Sementara itu, pilihan Anies lebih terbuka alias terang-terangan. Langsung To The Point kepada pokok masalah. Tanpa tedeng aling-aling, ketika pidato didepan massa Partai Nasdem frontal kasih pertanyaan “Siapa Presidennya”. Yang tentu saja pasti dijawab “Anies Baswedan”. Menurut saya ini wajar. Karena tak ada media lain yang dianggap efektif untuk digunakan. Sebagaimana melekat pada Prabowo dan Ganjar.
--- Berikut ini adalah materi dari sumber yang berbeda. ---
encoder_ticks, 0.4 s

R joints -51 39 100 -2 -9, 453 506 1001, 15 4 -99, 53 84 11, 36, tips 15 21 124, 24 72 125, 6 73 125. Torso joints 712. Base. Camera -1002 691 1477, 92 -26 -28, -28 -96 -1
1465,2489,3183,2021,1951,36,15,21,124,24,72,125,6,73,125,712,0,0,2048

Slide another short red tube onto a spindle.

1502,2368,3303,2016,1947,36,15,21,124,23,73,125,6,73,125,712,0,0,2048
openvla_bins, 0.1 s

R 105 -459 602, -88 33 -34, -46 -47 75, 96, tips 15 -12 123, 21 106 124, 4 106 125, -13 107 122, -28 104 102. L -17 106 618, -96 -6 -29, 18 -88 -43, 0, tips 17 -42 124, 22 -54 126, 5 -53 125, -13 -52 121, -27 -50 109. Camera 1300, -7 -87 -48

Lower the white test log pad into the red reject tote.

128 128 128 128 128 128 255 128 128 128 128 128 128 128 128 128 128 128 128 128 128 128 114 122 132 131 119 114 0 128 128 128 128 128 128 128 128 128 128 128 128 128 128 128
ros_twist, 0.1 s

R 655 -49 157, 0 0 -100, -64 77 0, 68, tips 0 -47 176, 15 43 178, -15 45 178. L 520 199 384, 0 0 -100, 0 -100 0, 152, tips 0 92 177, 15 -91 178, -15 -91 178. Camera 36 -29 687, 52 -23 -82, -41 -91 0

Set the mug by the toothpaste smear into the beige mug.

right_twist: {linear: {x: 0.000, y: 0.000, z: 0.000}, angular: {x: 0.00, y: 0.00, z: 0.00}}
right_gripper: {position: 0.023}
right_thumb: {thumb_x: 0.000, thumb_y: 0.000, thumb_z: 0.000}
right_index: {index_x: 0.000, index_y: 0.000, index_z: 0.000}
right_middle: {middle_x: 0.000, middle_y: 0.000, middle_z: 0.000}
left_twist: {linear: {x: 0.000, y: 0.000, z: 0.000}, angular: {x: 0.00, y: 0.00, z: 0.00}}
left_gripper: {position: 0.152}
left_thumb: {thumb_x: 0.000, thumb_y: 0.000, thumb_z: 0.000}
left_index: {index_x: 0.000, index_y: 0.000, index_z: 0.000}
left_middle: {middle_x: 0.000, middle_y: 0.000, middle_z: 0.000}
Salahkah yang dilakukan Anies Baswedan..? Secara formal jelas tidak. Selain karena tak melanggar regulasi seperti telah diurai dimuka, merupakan hal yang wajar bagi seorang kandidat untuk hadir pada sebuah acara, lalu melakukan perkenalan. Lha bagaimana orang bisa tahu tentang keputusan Partai Nasdem, jika tak dilakukan “woro-woro” ke tengah masyarakat..?
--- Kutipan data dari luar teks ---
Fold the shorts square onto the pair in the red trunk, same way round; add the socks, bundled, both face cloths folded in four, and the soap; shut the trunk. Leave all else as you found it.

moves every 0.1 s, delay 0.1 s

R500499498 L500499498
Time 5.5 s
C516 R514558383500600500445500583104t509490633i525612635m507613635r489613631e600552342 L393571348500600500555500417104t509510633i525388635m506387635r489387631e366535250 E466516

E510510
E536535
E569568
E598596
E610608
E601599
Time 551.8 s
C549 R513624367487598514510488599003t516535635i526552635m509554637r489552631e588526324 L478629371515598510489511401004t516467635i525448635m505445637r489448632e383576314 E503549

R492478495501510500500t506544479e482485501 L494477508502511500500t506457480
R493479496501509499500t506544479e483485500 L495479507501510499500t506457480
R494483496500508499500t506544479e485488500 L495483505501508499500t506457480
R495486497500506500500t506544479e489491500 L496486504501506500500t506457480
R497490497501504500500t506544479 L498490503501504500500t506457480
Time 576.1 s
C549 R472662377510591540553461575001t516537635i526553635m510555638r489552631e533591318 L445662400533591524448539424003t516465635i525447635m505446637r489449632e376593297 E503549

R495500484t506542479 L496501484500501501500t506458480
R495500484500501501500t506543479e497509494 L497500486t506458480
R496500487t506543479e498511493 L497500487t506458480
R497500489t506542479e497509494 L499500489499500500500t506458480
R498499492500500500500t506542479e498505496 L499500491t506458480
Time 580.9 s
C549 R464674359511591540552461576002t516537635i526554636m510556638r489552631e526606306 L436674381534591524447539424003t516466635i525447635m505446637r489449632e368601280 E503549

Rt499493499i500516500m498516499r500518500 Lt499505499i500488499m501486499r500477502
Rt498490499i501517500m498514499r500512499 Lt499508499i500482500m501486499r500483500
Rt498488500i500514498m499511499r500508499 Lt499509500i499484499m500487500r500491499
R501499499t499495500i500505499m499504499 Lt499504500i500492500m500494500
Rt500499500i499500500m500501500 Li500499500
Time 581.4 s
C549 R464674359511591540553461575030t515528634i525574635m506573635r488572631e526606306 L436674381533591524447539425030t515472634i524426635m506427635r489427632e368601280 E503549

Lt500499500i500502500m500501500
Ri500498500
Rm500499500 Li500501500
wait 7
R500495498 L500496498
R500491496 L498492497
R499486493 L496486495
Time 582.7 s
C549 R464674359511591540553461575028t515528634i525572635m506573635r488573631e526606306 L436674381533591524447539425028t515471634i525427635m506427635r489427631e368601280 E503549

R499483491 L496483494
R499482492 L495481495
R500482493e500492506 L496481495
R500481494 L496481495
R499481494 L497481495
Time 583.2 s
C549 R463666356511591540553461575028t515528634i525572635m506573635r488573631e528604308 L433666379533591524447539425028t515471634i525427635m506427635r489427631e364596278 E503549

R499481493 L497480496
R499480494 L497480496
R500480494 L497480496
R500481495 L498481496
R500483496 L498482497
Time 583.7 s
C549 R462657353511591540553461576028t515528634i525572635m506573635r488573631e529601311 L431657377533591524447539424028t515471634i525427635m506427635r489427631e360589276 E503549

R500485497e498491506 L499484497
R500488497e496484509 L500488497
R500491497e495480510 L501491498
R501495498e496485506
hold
Cuma kalau dilihat dari sudut pandang etika, kegiatan Anies memang keliru. Seorang Komisioner Bawaslu Puadi kasih penilaian. Safari politik Anies Baswedan tergolong kegiatan yang kurang etis. Karena terkesan melakukan kampanye secara terselubung dan mencuri start sebagai calon presiden pada pilpres 2024 mendatang. Saya pribadi setuju tinjauan ini.
Hanya saja, kalau apa yang terjadi pada Anies memang diklaim sebatas hanya pelanggaran etika, seharusnya Bawaslu tak menyampaikan kritik terbuka atau bahkan melarang terhadap “blusukan” Anies. Mengapa, karena tindakan itu malah menunjukkan ketidakmampuan Bawaslu dalam memikirkan prediksi atas berbagai kemungkinan yang bisa saja terjadi di tahun politik.
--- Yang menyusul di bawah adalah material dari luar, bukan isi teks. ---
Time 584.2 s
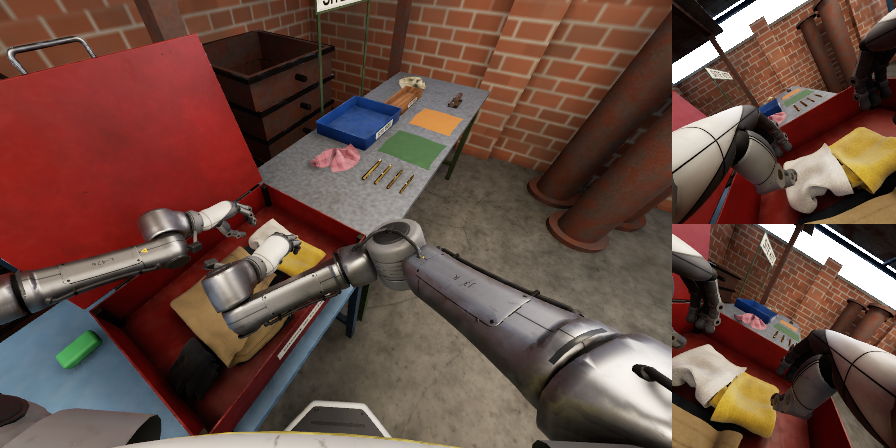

Tak dipungkiri, menyimak berbagai pengalaman pada pemilu sebelumnya, Bawaslu mestinya sudah punya gambaran tentang kejadian mirip aktifitas Anies. Sehingga dapat segera diterbitkan aturan tambahan. Yang berisi nomenklatur bersifat antisipatif terhadap segala macam fenomena sebagaimana ditimpakan pada Anies. Maksudnya, agar tak terjadi lagi pada pemilu kali ini dan juga tentunya dimasa mendatang.
Saya dengar, Rahmat Bagja pernah menyebut akan dibuat regulasi masalah aktivitas sosialisasi politik diluar tahapan yang sudah ditentukan. Mungkin ini yang saya maksud Bawaslu perlu menerbitkan aturan tambahan sebagaimana di atas tadi. Kalau memang benar, itu sangat bagus. Mestinya sudah disusun dari dulu. Jauh sebelum Anies Baswedan di capreskan oleh Nasdem. Kalau masih baru direncanakan, ya terlambat Mas Brow.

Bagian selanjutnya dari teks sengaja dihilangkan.